Study participants included adult customers who visited full-service restaurants with menu labeling (treatment) and without (control). We compared the balance between treatment groups obtained by four propensity score methods: 1) 1:1 nearest neighbor matching (NN), 2) augmented 1:1 NN (using caliper of 0.2 and an exact match on an imbalanced covariate), 3) full matching, and 4) inverse probability weighting (IPW). We then evaluated the treatment effect on differences in nutrients purchased across the different methods.

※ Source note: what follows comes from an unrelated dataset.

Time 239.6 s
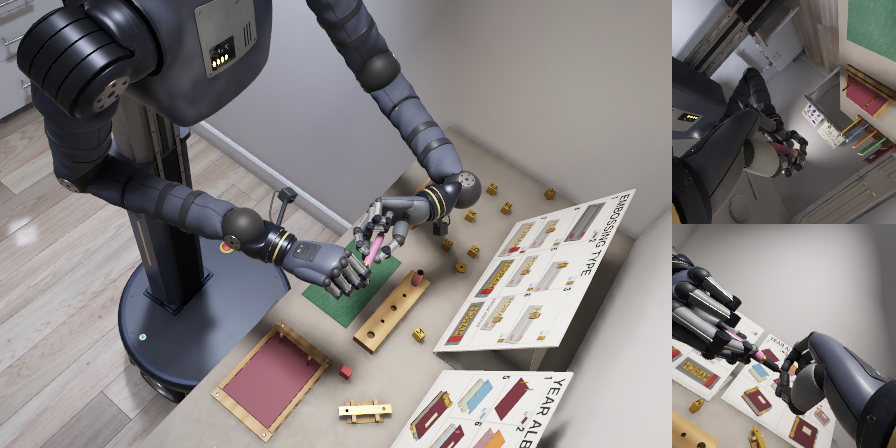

1:1 NN resulted in worse balance than the original unmatched sample (average standardized absolute mean distance [ASAM]: 0.185 compared to 0.171). Augmented 1:1 NN improved balance (ASAM: 0.038) but resulted in a large reduction in sample size. Full matching and IPW improved balance over the unmatched sample without a reduction in sample size (ASAM: 0.049 and 0.031, respectively). Menu labeling was associated with decreased calories, fat, sodium and carbohydrates in the unmatched analysis. Results were qualitatively similar in the propensity score matched/weighted models.
While propensity scores offer an increasingly popular tool to improve causal inference, choosing the correct method can be challenging. Our results emphasize the benefit of examining multiple methods to ensure results are consistent, and considering approaches beyond the most popular method of 1:1 NN matching.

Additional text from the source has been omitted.